While my Google voice number received the test message just fine, my main phone number didn’t get a message. I checked the number I entered for my subscription, and I forgot to add the “1-” in front of the number. Because I didn’t include the “1” before the number, and my number starts with area code “404”, it sent the SMS message to Romania (which has a dialing code of “40”). This means I was charged for the SMS by AWS, despite being on the free tier. It was only $0.23, but I only sent two messages to that number. So make sure you check the phone number you provide to your SMS subscription before sending a test message.
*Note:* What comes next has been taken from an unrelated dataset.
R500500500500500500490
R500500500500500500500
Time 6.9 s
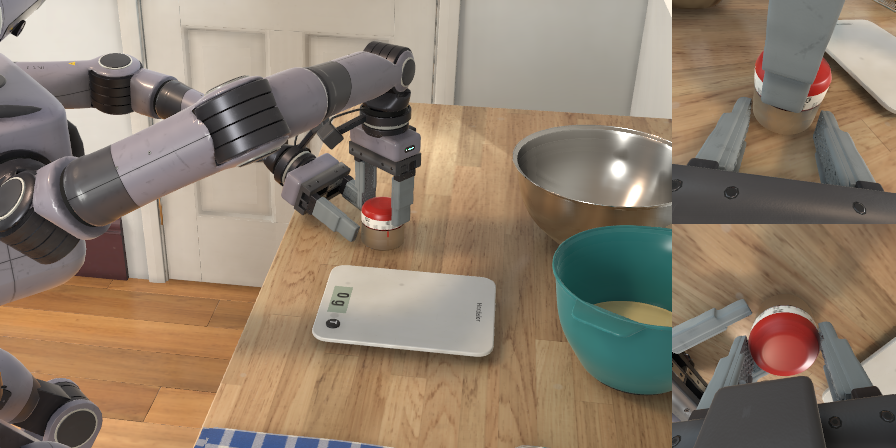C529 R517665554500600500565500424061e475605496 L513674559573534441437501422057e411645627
I changed the subscription number to include the “1” at the beginning, sent another test message, and my main phone phone got the message. Looks like that’s a “gotcha”, and one that can cost you money, so make sure to add the leading “1-” before the number.
Summary
So today we learned how to create an SNS Topic and subscribe an SMS phone number to receive that topic.
We also learned how to accidentally send message to Romania. Romania is the land of vampires, not zombies. Please be careful about entering the phone number you use for an SMS message subscription – it should have a leading “1-” in front of the number.
I noticed the charge to Romania when I checked my billing. I had been billed $0.23 for the SNS SMS messages I sent. You may want to familiarize yourself with the pricing details for SNS. I found the following to be of interest:
I would suggest taking some time to read through the pricing page. I will be using emails instead of SMS for our testing going forward to avoid an accidental “gotcha” like this.
A final note: SMS messages are not MMS messages – they’re simple text and not multi-media.
Postscript
I contacted AWS Support to ask why I had been billed $0.23, before I figured out the reason being that I had sent my message to Romania. AWS Support apologized and actually kindly credited my account $1.00 to cover the charge. I didn’t ask for this, they just offered. Wasn’t that nice? See, AWS likes zombies too!